Yes, but the actual request processing would continue to stall as
block layer would have been draining requests continuously.
> Now, we assumed that with FLUSH/FUA, we can do the same.
> And we could, as long as it is supported through the whole stack.
>
> But if it is not supported at some level in the stack, we must first drain.
>
> And since it is all "transparent", we just cannot determine
> if the whole stack does or does not support it.
>
> So we have to drain always.
The driver was hitching on BARRIER for draining. As that's gone now,
if you want the same behavior, the driver would need to drain itself.
> We did not realize that.
> In certain cases, where we submitted in the right order, and even
> indicated what we thought would amount to at least a "soft barrier"
> (reorder boundary) for the elevator, we ended up with data corruption
> because the elevator never sees these indicators, and reorders.
>
> Fine, our mistake/misunderstanding of the drain requirement.
> That's fixed now, we do always drain
> (unless specifically configured not to, where the admin takes the blame
> if that does not work on his stack).
>
>
> To always drain is also a performance hit, as we would rather keep
> receiving data and assembling bios and submitting them.
Is the performance hit measureable?

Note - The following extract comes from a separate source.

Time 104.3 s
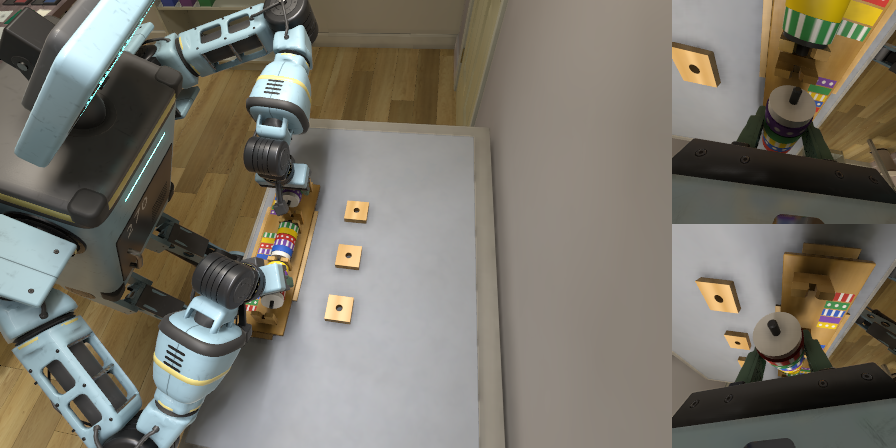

Block BARRIER support had some
optimizations but it still had to constantly drain all the same.
> We can possibly work around that by introducing an additional submitter thread,
> or at least our own list where we queue assembled bios until the lower
> level device queue drains.
>
> But we'd rather have the elevator see the FLUSH/FUA,
> and treat them as at least a soft barrier/reorder boundary.
>
> I may be wrong here, but all the necessary bits for this seem to be in
> place already, if the information would even reach the elevator in one
> way or other, and not be completely stripped away early.
>
> What would you rather see, the elevator recognizing reorder boundaries?
> Or additional higher level queueing and extra thread/work queue/whatever?
>
> Both are fine with me, I'm just asking for an opinion.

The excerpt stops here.